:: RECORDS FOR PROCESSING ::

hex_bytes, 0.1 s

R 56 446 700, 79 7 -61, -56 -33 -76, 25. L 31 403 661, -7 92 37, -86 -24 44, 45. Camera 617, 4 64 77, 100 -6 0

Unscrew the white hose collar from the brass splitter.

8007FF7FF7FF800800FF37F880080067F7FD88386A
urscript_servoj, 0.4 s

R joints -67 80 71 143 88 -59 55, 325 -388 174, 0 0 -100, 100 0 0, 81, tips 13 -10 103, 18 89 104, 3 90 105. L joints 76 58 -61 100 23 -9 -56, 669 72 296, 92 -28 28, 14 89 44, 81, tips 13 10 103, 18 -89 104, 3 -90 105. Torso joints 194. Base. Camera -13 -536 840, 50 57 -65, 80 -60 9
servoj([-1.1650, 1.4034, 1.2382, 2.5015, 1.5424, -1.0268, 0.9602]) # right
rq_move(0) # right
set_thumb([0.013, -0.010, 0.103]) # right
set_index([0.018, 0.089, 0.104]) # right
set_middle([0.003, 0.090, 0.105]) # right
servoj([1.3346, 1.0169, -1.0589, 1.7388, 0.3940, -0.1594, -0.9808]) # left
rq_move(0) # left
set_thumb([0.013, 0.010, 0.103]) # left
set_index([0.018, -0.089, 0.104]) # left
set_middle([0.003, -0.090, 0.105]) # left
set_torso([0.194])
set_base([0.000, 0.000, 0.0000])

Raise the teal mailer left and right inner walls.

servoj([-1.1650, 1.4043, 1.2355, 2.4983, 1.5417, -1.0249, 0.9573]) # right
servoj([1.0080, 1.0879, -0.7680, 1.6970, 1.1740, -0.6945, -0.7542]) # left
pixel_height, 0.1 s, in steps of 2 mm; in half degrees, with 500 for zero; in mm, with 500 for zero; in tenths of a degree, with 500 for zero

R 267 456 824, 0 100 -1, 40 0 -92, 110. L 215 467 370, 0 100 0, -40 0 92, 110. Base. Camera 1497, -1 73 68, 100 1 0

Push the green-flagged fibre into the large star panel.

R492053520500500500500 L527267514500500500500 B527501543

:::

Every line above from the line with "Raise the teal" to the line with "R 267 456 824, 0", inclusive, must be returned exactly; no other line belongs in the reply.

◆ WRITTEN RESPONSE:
Raise the teal mailer left and right inner walls.

servoj([-1.1650, 1.4043, 1.2355, 2.4983, 1.5417, -1.0249, 0.9573]) # right
servoj([1.0080, 1.0879, -0.7680, 1.6970, 1.1740, -0.6945, -0.7542]) # left
pixel_height, 0.1 s, in steps of 2 mm; in half degrees, with 500 for zero; in mm, with 500 for zero; in tenths of a degree, with 500 for zero

R 267 456 824, 0 100 -1, 40 0 -92, 110. L 215 467 370, 0 100 0, -40 0 92, 110. Base. Camera 1497, -1 73 68, 100 1 0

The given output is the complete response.